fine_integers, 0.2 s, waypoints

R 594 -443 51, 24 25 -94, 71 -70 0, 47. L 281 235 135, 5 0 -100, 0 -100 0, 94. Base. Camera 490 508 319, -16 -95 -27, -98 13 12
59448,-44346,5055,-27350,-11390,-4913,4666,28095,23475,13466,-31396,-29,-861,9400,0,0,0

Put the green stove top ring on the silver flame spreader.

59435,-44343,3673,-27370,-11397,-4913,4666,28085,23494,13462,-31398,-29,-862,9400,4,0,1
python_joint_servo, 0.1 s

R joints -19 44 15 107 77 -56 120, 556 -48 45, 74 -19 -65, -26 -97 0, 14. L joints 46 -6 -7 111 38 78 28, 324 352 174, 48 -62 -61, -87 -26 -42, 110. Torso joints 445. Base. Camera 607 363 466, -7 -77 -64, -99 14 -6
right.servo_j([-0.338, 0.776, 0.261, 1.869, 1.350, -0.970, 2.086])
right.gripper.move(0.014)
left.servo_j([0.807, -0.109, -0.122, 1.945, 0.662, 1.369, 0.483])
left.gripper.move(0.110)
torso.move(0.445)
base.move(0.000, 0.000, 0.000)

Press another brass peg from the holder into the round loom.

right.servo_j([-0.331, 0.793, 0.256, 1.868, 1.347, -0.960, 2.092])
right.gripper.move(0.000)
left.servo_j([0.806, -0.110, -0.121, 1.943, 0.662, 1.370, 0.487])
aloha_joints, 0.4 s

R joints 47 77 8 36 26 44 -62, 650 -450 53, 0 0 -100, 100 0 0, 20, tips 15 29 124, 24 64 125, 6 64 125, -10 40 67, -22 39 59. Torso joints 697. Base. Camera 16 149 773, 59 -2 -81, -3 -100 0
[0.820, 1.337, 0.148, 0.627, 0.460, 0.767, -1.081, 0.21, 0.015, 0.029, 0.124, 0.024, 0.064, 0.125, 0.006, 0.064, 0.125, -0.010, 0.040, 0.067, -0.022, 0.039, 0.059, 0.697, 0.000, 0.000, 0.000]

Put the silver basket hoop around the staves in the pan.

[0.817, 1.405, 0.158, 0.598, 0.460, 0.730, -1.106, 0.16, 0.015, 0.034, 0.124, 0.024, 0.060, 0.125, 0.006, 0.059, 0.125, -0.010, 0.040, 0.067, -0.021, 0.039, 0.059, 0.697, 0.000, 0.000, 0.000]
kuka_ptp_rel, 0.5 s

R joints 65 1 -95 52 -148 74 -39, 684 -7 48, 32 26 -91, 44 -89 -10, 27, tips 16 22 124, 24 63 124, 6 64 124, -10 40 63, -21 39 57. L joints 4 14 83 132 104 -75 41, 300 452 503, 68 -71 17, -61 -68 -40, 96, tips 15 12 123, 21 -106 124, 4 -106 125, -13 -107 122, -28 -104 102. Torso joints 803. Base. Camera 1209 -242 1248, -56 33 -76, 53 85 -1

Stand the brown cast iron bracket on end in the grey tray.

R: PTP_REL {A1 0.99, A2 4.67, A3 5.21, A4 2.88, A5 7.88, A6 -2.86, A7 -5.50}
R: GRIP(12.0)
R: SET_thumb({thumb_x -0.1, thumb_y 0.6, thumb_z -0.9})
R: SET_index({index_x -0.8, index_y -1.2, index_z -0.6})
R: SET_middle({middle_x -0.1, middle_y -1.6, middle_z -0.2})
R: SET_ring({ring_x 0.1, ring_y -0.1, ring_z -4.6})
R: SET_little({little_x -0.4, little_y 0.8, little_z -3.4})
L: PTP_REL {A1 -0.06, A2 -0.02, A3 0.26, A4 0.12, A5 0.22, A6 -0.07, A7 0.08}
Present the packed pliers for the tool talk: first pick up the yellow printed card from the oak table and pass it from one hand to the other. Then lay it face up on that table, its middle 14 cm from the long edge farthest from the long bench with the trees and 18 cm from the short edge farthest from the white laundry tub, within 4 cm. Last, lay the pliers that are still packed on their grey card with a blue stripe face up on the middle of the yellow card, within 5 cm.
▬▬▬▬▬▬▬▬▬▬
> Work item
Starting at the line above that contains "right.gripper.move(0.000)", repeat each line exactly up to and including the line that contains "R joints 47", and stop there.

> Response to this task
right.gripper.move(0.000)
left.servo_j([0.806, -0.110, -0.121, 1.943, 0.662, 1.370, 0.487])
aloha_joints, 0.4 s

R joints 47 77 8 36 26 44 -62, 650 -450 53, 0 0 -100, 100 0 0, 20, tips 15 29 124, 24 64 125, 6 64 125, -10 40 67, -22 39 59. Torso joints 697. Base. Camera 16 149 773, 59 -2 -81, -3 -100 0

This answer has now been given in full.